Danforth is an applied mathematician interested in modeling a variety of physical, biological, and social phenomenon. He has applied principles of chaos theory to improve weather forecasts as a member of the Mathematics and Climate Research Network, and developed a real-time remote sensor of global happiness using messages from Twitter: the Hedonometer. Danforth co-runs the Computational Story Lab with Peter Dodds, and helps run UVM's reading group on complexity.
Laurent studies the interaction of structure and dynamics. His research involves network theory, statistical physics and nonlinear dynamics along with their applications in epidemiology, ecology, biology, and sociology. Recent projects include comparing complex networks of different nature, the coevolution of human behavior and infectious diseases, understanding the role of forest shape in determining stability of tropical forests, as well as the impact of echo chambers in political discussions.

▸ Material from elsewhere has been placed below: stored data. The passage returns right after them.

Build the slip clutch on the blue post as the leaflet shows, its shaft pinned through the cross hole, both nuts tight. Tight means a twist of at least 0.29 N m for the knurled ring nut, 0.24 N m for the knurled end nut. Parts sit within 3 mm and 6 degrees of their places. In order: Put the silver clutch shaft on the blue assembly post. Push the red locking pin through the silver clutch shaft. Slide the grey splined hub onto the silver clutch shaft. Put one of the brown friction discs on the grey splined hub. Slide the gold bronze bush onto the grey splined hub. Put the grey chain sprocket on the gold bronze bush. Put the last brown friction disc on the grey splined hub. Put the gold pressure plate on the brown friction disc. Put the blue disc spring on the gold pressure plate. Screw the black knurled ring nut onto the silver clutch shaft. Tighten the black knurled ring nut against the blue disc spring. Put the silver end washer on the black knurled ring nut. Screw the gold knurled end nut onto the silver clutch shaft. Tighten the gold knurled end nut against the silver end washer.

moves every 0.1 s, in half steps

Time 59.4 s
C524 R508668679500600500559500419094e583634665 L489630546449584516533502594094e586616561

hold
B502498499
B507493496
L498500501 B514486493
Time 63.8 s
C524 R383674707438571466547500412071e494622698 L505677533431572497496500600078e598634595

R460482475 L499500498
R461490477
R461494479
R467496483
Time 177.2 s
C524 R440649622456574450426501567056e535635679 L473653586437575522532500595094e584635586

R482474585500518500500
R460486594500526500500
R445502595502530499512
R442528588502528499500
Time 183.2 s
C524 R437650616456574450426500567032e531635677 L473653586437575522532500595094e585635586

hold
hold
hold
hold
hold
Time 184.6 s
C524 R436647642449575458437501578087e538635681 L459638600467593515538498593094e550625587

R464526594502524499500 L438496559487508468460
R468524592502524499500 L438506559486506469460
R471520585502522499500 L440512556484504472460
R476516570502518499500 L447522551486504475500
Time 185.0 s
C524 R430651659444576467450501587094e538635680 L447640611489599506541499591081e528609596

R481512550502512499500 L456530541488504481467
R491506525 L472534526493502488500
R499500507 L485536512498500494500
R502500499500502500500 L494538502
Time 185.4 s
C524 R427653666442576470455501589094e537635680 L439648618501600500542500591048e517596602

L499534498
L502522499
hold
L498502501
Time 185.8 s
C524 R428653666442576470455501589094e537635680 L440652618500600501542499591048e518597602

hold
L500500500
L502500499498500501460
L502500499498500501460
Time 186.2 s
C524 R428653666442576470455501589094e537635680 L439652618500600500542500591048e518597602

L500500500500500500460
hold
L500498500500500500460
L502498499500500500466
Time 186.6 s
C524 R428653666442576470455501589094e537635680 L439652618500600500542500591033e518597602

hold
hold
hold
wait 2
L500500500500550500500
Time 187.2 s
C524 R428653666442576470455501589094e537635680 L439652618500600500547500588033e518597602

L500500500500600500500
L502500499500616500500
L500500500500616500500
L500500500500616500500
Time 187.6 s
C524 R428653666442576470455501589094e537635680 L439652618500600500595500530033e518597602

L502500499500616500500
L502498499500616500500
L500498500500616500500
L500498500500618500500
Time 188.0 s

Hines' work broadly focuses on finding ways to make electric energy more reliable, more affordable, with less environmental impact. Particular topics of interest include understanding the mechanisms by which small problems in the power grid become large blackouts, identifying and mitigating the stresses caused by large amounts of electric vehicle charging, and quantifying the impact of high penetrations of wind/solar on electricity systems.
Bagrow's interests include: Complex Networks (community detection, social modeling and human dynamics, statistical phenomena, graph similarity and isomorphism), Statistical Physics (non-equilibrium methods, phase transitions, percolation, interacting particle systems, spin glasses), and Optimization(glassy techniques such as simulated/quantum annealing, (non-gradient) minimization of noisy objective functions).